Almost a year ago to the day I wrote that I looked forward to enough snow-pack on the hills to snowshoe in, and as then, after a morning of shoveling a deep path to my chicken coops, clearing the driveway, and another path to the front porch, I was again taking my first winter hike up to the high meadow above my home.
Last year my January walk up into the meadow’s deep snow was on a sunless, stormy day. And I recall setting a high ISO so I could get a shutterspeed that would let me handhold my camera, and then returning home in a snowstorm.
This time I mounted a light-weight, 18-105mm lens on my camera, stuck an old tea towel in my pocket in case I got my camera wet from the snow, and headed out in the balmy minus 3C day under a bright, almost-cloudless, blue sky. And instead of struggling with low, flat light, my ISO was set at 400; and I added a polarizing filter to darken the skies, increase the contrast in the scene, and suppress glare from the surface of the bright white snow.
I trekked up the hill, and as I had so many times before photographed everything. When I stroll up into that long meadow I rarely see animals, however, they are surely there hiding, and I did hear a snort from something as it moved through the trees, and when I began to cross the meadow a crow cried a warning to hidden watchers, then everything quieted, and the only sound was from my snowshoes and my camera shutter as I photographed the Thompson River valley far below and the tracks I made through the meadow.
My last article was entitled, “What Makes Photographers Happy?” Photographers wrote me noting that, “there is nothing like a new lens” or “fun day with my clients”, and I can’t agree more. I must include the words of three bloggers that sent their comments to me: Northern Desert photography, Nature Photography by Martin Ryer and Jane Lurie Photography.
The first from blogger Northern Desert says that happiness is “The process of being out in nature searching for the shot, be it landscape or wildlife. I love the post processing, editing job. So fun to see what you can do with software. Love talking with and interacting with other photographers about photography.”
I also had to pause and think a moment about the words of blogger Martin Ryer who wrote about when he has“…results that exceed or even completely differ from any preconceptions I may have had.
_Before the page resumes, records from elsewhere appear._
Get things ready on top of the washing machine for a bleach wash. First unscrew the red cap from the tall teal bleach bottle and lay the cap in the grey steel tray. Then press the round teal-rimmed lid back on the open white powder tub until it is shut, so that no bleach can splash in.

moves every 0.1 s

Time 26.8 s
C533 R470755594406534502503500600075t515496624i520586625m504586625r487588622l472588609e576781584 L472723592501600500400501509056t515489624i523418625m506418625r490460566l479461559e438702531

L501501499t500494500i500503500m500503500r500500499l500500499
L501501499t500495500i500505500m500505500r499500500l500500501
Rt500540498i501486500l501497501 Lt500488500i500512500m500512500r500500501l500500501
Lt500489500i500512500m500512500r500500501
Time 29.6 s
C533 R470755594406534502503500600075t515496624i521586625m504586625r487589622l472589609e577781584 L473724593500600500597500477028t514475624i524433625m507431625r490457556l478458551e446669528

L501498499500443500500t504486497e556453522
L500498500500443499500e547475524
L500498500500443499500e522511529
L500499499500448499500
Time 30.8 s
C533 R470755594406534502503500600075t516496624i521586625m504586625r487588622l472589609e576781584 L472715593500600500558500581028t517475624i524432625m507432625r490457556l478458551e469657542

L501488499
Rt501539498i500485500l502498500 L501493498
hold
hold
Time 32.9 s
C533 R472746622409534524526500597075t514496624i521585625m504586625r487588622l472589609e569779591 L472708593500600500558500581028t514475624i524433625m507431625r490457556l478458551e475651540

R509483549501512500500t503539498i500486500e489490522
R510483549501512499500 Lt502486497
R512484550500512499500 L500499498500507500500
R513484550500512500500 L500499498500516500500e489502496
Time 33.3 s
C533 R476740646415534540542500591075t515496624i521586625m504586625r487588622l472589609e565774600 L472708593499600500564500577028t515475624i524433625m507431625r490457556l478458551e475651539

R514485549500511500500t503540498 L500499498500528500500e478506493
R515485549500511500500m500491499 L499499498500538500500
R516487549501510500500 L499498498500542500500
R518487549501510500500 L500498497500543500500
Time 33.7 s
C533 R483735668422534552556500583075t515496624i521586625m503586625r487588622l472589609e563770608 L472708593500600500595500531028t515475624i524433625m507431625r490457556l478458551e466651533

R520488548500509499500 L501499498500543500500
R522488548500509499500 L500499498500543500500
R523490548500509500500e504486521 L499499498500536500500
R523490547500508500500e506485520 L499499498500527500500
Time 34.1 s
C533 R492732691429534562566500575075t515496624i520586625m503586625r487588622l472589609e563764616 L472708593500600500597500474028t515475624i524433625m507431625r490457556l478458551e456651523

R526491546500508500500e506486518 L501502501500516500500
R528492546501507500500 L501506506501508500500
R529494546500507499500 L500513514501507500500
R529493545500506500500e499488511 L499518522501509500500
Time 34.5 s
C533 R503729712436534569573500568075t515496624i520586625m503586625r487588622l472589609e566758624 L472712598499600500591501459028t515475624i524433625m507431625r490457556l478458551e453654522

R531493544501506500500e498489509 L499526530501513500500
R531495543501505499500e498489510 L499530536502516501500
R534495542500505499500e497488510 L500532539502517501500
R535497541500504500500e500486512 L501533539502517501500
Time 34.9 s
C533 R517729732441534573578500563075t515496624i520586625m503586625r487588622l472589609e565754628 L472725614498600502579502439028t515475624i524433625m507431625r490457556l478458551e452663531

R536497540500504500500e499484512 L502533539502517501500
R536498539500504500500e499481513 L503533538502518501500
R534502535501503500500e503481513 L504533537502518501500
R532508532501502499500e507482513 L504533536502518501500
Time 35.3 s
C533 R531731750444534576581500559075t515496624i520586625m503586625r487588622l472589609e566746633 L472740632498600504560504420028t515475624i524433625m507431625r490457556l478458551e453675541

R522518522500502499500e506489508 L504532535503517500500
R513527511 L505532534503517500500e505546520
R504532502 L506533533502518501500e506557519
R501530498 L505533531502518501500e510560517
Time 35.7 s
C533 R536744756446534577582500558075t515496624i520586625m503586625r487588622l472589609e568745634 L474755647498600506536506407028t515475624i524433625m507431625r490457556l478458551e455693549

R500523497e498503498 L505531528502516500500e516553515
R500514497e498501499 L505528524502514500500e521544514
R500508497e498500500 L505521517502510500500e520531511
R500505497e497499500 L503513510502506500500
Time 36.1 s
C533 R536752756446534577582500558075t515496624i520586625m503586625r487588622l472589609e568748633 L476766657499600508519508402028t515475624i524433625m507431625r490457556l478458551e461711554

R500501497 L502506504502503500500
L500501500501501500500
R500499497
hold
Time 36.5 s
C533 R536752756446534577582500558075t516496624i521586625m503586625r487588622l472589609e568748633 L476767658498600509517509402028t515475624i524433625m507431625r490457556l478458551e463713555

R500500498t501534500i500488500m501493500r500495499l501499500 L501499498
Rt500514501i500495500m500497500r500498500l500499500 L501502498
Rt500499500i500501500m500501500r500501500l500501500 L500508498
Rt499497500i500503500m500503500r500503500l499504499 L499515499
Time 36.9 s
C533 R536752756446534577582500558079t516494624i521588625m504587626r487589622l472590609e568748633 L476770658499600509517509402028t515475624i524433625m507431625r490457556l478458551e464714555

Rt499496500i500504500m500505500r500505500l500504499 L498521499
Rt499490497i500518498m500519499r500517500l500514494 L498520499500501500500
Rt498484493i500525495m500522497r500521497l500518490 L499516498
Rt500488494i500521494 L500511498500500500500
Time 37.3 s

It’s when this happens that I feel myself entranced by all of the possibilities that photography offers.”
Blogger Jane Lurie’s comment is delightful, “…I’m very happy when my final result is actually what I conceived in my head when I saw the shot. Capturing that small moment in time is a beautiful thing.”
What great thoughts on photographic happiness and I agree with everyone. As for me, I will include the following from philosopher and theologian, Paul Tillich, who wrote, ” Language…has created the word ‘loneliness’ to express the pain of being alone. And it has created the word ‘solitude ‘ to express the glory of being alone.” To those words I will add that my quiet, solitary walk and photo excursion on snowshoes made me happy.